This Me-109 G6 was constructed from a Hasegawa kit, of which less than a quarter was used, as so much had to be changed due to many errors. As most of the fuselage was incorrect, it had to be rebuilt using carbon fiber molds using a closely replicated 1/32 wooden fuselage. It is covered with aluminum sheets to simulate the realistic look of metal used on the real airplane. To assist the build of this model over 300 photographs were used of completely disassembled Me109 G6, which was found in Kola Peninsula, and now rests after a full restoration in the Aircraft Museum in Ottawa, Canada.

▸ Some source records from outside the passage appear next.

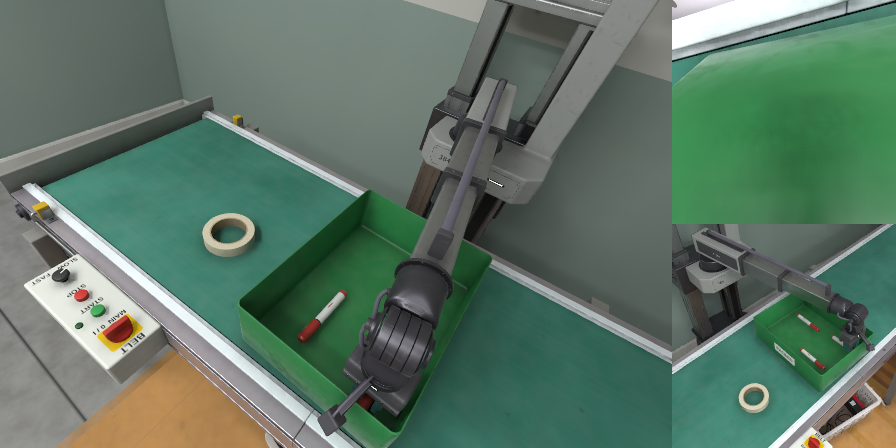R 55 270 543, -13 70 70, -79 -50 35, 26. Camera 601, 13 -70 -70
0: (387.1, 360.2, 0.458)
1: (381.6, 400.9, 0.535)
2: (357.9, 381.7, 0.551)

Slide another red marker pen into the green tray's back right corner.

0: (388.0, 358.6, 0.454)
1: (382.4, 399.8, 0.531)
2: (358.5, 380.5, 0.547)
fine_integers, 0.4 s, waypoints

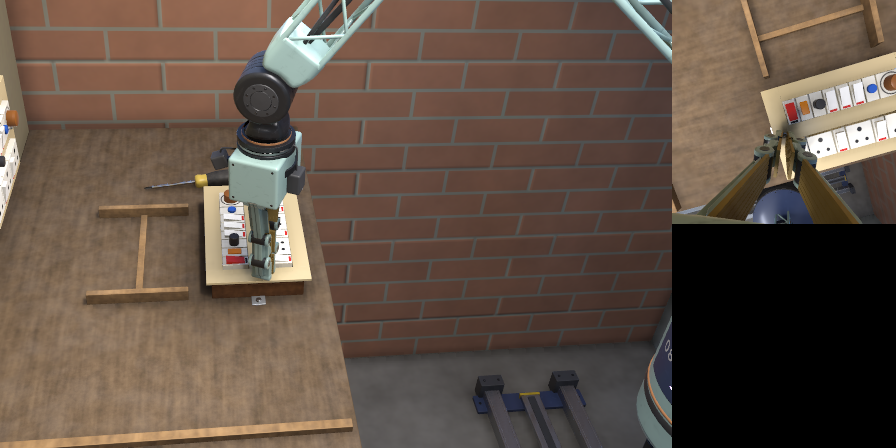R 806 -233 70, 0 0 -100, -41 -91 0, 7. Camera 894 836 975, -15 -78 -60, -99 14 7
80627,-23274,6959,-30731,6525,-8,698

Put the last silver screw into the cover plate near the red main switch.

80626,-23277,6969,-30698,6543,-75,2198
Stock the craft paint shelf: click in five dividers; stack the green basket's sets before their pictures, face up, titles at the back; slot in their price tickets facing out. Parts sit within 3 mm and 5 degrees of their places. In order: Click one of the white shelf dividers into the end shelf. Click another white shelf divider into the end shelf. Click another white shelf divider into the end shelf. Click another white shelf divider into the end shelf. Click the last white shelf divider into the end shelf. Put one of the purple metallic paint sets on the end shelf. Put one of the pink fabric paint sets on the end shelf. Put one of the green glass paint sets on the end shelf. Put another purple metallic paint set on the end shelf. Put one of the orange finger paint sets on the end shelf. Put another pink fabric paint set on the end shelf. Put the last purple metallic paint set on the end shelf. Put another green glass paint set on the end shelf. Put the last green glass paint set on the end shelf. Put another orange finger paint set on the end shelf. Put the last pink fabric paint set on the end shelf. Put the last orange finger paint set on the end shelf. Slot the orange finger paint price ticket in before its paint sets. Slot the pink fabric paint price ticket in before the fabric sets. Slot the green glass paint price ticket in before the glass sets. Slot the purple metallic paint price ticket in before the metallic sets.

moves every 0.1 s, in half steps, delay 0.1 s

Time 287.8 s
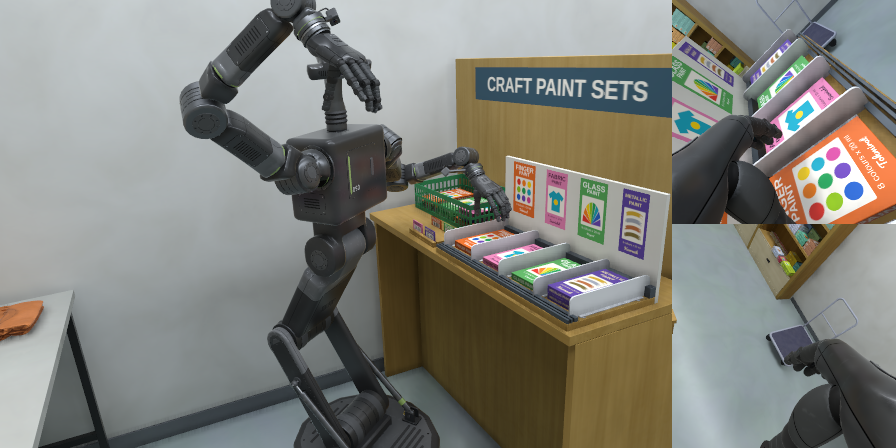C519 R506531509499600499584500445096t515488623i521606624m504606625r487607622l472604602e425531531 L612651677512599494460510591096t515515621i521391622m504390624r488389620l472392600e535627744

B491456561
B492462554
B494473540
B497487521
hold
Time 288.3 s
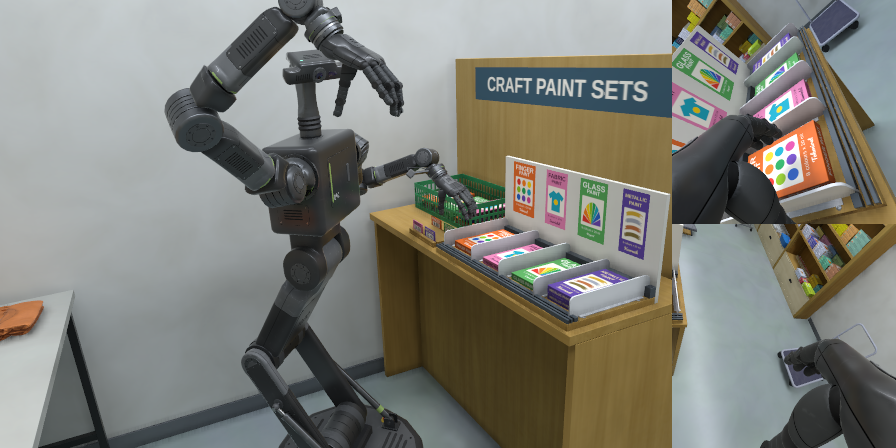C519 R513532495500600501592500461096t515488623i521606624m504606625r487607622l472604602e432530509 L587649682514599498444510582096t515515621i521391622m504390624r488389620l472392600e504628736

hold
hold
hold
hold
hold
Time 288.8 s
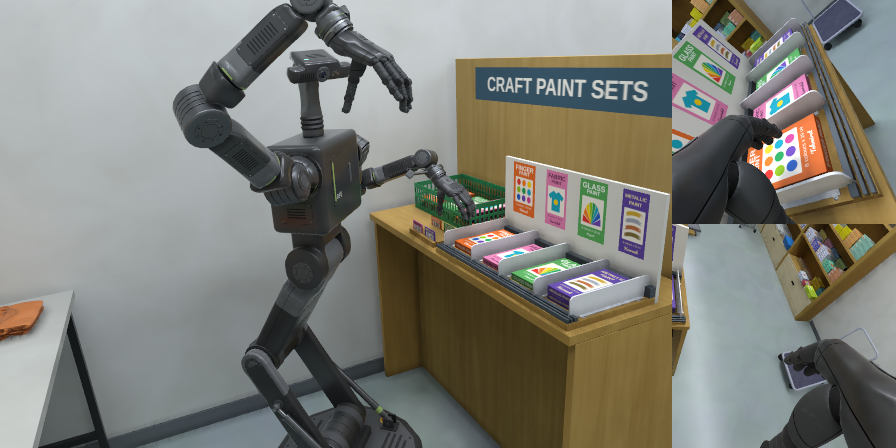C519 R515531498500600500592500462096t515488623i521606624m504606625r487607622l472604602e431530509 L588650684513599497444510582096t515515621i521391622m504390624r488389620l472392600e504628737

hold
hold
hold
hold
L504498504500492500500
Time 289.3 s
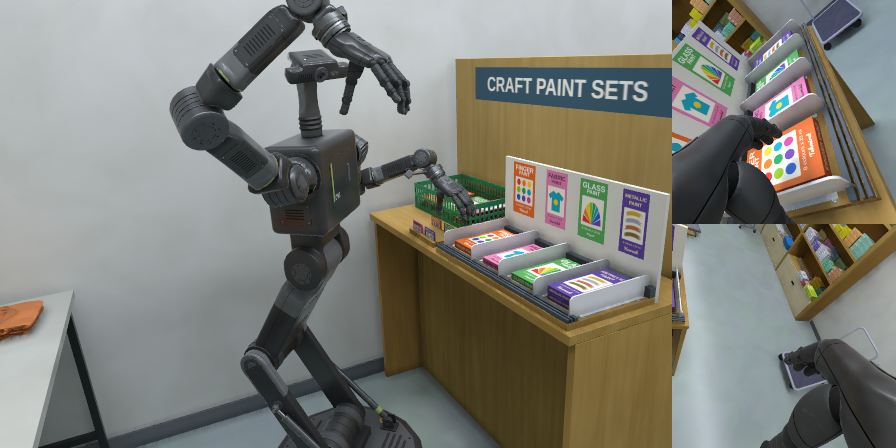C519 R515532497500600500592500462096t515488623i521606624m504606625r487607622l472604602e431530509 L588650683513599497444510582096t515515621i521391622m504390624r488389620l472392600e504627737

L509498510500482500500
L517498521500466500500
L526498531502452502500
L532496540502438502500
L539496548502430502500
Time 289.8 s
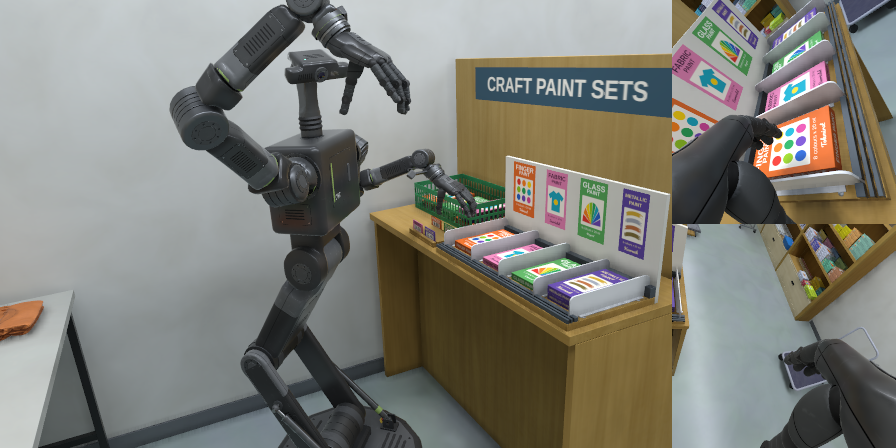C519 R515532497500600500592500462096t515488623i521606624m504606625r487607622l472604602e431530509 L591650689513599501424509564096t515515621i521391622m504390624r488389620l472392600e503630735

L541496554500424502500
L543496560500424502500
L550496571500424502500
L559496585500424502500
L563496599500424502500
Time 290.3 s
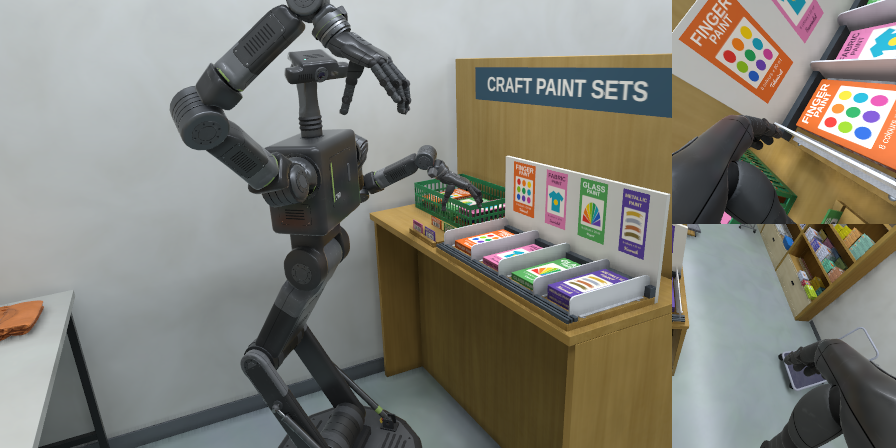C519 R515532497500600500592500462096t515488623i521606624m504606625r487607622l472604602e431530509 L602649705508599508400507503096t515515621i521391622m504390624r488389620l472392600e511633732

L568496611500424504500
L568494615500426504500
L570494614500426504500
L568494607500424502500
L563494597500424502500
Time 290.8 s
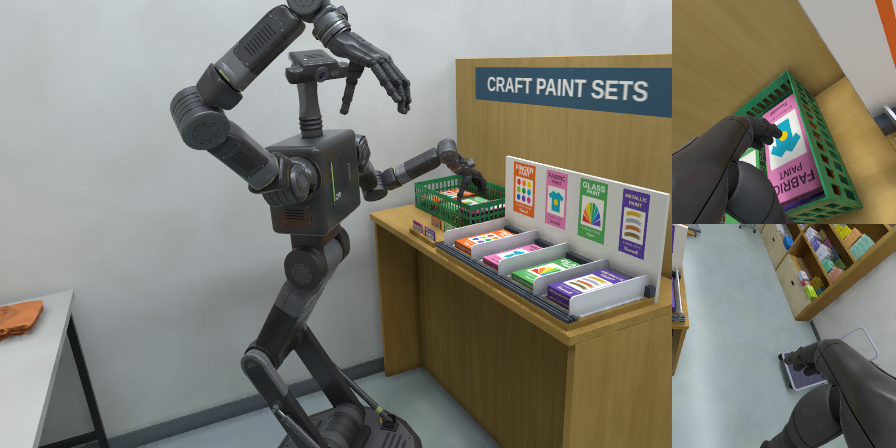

Numerous factory blueprints and more than 100 volumes were also put into effect to correct all of the mistakes many other blueprints had. The ailerons and rudder are all covered with Chinese silk, on top of hand-crafted aluminum parts to produce a very realistic effect. The cockpit canopy was built using a handcrafted one piece aluminum frame with extremely thin moulded Plexiglas, with each part of the window being separate. The entire kit cockpit was discarded and a more accurate, scratch built, from many references.
This model was finished using Tamiya acrylic paints along with various Nitro paints. Virtually no decals were used in the finishing stages, 90% of the markings are stenciled using an airbrush. The research for this model took almost a lifetime, but the compiling of resources took about a year before the build. The actual build of the model took roughly two years. This 1/32 Me-109 G6 won a gold medal at the last 2006 IPMS Calgary show.